AI_Diplomacy/experiment_log.md

4.9 KiB

AI Diplomacy Enhancement - Experiment Log

Goal: Integrate improvements for game state tracking, order validation, strategic map analysis, agent state, planning, and negotiation into the AI Diplomacy codebase while maintaining high quality and avoiding downtime.

Changes Summary (Tasks Completed):

  • Task 1: Enhanced Game History Tracking (Phase/Experience)
  • Task 2: Improved Order Validation/Processing (Normalization)
  • Task 3: Strategic Map Analysis (Graph/BFS)
  • Task 4: Upgraded Agent Architecture (Stateful Agent Class)
  • Task 5: Enhanced Negotiation Protocol (Agent State Integration)
  • Task 7: Enhanced Prompt Structure (System Prompts)
  • Task 9: Implemented Planning Module
  • Task 10: Improved Phase Summaries and Display

Key Implementation Details:

  • Agent State: ai_diplomacy/agent.py (DiplomacyAgent class stores personality, goals, relationships, journal). System prompts loaded from ai_diplomacy/prompts/system_prompts/.
  • Planning: ai_diplomacy/planning.py (planning_phase uses Agent), ai_diplomacy/agent.py (generate_plan), ai_diplomacy/clients.py (get_plan), ai_diplomacy/prompts/planning_instructions.txt.
  • Negotiation: ai_diplomacy/negotiations.py (conduct_negotiations uses Agent state), ai_diplomacy/clients.py (get_conversation_reply accepts Agent state), ai_diplomacy/prompts/conversation_instructions.txt, ai_diplomacy/prompts/context_prompt.txt.
  • Game History: ai_diplomacy/game_history.py (stores plans, messages, etc.)
  • Utilities: ai_diplomacy/utils.py (order normalization), ai_diplomacy/map_utils.py (graph analysis)
  • Phase Summaries: lm_game.py (phase_summary_callback), modified Game class to properly record and export summaries.

Experiment 4: Initial State & Update Loop Debug

Date: 2025-04-07 Goal: Fix initial goal generation failure and ensure state update loop runs. Changes:

  • Added default neutral relationships in Agent.__init__.
  • Added Agent.initialize_agent_state using LLM (called from lm_game).
  • Added error handling/logging to Agent.analyze_phase_and_update_state. Observation: Initial goals still None specified due to TypeError in build_context_prompt call within initialize_agent_state. Relationships defaulted correctly. State update loop (analyze_phase_and_update_state) was not being called in lm_game.py. Result: Failure (-$0.00, minimal LLM calls due to error) Next Steps: Add debug logs to initialize_agent_state call; Implement the state update loop call in lm_game.py after game.process().

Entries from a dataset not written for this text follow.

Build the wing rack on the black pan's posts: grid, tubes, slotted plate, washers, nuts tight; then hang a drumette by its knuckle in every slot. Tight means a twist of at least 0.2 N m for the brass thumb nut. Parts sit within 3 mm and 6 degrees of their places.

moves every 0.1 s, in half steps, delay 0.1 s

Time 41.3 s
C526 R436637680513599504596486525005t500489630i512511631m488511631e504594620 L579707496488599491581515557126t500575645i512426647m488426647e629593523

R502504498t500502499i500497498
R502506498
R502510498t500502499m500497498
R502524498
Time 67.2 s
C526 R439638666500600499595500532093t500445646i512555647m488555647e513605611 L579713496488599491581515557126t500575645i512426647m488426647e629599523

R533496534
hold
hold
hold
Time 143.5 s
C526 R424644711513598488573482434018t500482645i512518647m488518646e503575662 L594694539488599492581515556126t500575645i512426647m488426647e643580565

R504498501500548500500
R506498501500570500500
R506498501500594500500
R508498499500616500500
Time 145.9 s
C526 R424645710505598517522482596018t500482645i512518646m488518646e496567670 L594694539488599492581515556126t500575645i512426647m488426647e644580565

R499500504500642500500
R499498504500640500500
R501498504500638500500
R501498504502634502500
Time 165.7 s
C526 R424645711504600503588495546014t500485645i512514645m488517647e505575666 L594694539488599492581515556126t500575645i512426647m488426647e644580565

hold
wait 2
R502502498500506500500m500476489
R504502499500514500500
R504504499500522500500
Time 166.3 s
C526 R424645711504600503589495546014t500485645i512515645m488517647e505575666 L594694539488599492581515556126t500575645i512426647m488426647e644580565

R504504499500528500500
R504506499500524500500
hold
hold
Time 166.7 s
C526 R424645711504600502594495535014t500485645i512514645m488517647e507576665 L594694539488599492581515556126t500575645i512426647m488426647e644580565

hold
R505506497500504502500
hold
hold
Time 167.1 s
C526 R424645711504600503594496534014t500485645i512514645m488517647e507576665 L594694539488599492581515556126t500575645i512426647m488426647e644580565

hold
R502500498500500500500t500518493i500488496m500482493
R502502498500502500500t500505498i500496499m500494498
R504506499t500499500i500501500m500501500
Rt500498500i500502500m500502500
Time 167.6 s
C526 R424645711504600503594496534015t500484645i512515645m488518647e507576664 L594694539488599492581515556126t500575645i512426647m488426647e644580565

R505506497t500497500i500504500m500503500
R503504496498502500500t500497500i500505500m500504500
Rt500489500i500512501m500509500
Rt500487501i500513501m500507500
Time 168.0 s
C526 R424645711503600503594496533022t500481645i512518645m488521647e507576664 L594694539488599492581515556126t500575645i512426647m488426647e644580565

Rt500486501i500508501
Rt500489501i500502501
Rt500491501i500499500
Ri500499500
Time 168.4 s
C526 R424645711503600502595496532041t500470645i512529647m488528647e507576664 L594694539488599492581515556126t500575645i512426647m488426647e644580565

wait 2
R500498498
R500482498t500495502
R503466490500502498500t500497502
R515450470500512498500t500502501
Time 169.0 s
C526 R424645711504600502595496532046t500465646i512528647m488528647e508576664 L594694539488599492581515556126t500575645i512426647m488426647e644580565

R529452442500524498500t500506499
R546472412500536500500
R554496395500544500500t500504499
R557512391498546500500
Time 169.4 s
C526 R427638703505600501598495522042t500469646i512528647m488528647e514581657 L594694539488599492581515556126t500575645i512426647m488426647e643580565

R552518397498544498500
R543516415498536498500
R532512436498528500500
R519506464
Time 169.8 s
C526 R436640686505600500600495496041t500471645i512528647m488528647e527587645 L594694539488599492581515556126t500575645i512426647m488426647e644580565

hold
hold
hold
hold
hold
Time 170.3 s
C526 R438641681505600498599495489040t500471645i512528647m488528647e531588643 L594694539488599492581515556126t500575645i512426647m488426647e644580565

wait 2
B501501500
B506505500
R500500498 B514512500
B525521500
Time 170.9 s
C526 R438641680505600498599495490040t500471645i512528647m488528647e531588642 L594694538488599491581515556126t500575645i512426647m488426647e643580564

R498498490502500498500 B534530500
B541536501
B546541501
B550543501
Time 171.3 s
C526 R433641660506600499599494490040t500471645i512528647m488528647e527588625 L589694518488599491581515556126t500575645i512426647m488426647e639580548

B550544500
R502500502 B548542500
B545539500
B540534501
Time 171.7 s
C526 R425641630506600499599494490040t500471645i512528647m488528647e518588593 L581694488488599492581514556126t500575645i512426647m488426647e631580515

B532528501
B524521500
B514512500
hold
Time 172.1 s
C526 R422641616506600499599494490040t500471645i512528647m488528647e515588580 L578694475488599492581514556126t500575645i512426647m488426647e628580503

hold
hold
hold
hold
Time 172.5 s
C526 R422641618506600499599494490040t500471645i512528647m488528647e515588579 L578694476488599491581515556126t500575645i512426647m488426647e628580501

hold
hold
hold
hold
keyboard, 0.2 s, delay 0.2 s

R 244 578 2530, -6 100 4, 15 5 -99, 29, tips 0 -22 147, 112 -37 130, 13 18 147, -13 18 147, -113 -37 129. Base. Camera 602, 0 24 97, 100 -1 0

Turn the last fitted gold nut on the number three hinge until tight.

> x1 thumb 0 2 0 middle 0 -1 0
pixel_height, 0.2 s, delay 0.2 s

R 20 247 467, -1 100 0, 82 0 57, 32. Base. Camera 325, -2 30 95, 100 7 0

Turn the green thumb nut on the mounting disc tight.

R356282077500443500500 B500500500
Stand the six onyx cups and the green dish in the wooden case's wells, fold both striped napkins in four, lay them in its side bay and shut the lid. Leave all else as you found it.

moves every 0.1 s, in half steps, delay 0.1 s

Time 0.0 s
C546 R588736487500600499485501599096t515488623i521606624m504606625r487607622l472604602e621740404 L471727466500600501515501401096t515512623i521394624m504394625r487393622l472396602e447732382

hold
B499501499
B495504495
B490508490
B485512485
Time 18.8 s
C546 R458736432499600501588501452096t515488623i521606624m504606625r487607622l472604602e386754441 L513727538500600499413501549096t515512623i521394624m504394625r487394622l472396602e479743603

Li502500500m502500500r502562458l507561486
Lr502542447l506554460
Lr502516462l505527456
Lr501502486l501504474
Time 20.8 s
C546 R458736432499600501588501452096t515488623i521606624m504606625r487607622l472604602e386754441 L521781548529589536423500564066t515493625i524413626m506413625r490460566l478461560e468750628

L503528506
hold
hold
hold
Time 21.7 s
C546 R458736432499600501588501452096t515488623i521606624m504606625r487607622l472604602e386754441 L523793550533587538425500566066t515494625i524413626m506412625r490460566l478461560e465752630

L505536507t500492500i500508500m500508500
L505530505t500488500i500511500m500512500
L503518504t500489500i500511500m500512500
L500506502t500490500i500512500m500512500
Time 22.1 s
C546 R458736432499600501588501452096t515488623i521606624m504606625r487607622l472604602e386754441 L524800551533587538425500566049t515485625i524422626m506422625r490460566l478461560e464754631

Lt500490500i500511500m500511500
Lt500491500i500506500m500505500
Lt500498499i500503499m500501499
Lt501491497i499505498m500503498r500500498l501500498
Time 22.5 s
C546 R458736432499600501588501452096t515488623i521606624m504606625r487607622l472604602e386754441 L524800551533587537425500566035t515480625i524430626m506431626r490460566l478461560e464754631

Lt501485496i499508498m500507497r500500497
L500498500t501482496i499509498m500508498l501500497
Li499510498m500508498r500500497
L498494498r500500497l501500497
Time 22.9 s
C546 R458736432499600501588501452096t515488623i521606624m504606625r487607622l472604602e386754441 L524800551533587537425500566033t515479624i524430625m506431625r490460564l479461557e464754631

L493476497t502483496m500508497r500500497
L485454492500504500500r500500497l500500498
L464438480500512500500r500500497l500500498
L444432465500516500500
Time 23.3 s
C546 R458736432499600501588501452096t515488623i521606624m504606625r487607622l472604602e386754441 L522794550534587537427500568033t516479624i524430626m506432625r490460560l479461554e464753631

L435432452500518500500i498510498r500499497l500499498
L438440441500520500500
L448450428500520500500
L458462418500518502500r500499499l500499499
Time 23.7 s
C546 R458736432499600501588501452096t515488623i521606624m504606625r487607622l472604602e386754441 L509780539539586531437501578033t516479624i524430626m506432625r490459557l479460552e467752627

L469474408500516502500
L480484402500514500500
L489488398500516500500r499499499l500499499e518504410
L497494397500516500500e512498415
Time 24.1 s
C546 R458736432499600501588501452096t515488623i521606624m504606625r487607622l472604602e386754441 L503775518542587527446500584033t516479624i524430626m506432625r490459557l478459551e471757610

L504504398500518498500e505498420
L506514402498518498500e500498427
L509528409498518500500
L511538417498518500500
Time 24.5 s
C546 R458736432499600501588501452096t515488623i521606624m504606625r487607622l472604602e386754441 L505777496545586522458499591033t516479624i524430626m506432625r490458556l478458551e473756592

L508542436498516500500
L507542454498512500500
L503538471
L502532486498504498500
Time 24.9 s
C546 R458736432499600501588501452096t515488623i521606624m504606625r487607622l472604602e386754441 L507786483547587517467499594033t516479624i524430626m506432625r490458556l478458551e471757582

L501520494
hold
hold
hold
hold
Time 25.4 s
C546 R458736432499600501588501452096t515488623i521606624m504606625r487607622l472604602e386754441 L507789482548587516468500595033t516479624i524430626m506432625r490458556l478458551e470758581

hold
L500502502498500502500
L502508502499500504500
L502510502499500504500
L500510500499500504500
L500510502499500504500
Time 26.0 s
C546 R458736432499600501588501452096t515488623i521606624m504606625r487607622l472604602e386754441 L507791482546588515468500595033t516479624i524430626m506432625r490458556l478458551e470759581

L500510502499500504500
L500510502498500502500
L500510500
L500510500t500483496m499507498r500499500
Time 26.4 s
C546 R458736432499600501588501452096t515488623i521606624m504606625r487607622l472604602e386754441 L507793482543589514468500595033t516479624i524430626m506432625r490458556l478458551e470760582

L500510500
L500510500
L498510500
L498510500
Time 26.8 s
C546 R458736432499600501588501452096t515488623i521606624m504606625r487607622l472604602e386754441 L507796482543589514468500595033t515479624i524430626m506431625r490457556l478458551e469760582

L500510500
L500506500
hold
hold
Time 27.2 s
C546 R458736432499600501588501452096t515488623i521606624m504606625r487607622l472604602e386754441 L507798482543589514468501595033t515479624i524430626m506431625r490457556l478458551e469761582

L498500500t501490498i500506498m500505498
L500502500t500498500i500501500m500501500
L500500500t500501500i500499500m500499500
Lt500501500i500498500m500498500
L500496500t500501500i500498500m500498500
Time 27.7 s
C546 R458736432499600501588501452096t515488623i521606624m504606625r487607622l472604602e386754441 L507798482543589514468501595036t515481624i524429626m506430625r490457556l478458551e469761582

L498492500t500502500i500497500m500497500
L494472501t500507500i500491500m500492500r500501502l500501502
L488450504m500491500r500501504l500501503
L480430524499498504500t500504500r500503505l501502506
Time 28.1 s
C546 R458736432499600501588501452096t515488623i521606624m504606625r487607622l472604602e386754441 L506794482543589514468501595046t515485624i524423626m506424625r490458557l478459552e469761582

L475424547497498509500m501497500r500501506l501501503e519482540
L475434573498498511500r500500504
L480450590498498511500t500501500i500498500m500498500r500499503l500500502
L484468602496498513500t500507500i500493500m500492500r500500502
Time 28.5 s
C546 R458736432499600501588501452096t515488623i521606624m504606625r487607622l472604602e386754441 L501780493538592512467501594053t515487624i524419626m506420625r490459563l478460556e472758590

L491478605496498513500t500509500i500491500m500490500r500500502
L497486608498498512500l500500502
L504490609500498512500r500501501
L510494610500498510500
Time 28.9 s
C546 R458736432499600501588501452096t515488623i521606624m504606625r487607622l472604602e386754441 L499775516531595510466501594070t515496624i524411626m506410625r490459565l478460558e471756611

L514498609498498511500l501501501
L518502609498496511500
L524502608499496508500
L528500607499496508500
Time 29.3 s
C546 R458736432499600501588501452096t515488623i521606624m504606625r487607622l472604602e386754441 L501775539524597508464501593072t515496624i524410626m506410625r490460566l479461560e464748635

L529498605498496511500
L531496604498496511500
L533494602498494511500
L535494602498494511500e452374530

Debugging Table, -$100 on failure, +$500 on success

# Problem Attempted Solution Outcome Balance ($)
4 Initial goals TypeError in build_context_prompt; State update loop not called. Debug logs; Implement loop Failure -$100
5 TypeError in add_journal_entry (wrong args); JSONDecodeError (LLM added extra text/markdown fences) Fix args; Robust JSON parse Partial Success* -$100
6 TypeError: wrong number of args for state update call. Helper fn; Sync loop; Fix Failure -$100
7 AttributeError: 'Game' has no attribute 'get_board_state_str'/'current_year' and JSON key mismatch Create board_state_str from board_state; Extract year from phase name; Fix JSON key mismatches Partial Success** -$100

*Partial Success: Game ran 1 year, but failed during state update phase. **Partial Success: Game runs without crashing, but LLM responses still don't match expected JSON format.

Experiment 7: Game State Processing Fixes

Date: 2025-04-08 Goal: Fix the game state processing and JSON format issues. Changes:

  1. Fixed parameter mismatch in analyze_phase_and_update_state: Changed from (game, game_history) to (game, board_state, phase_summary, game_history)
  2. Made JSON parsing more robust with a dedicated _extract_json_from_text helper method
  3. Added fallback values in case of JSON parsing failures
  4. Fixed missing game attributes: created board_state_str from board_state dict, extracted year from phase name
  5. Identified JSON key mismatch between prompt ("relationships"/"goals") and code ("updated_relationships"/"updated_goals")

Observation: Game now runs without crashing through basic state updates, but LLM responses don't use the expected JSON keys (they use "relationships"/"goals" while code expects "updated_relationships"/"updated_goals").

Next Steps: Fix the JSON key mismatch by either:

  1. Updating the state_update_prompt.txt to use "updated_goals" and "updated_relationships", or
  2. Modifying the agent.py code to look for "goals" and "relationships" keys and map them to the expected variables.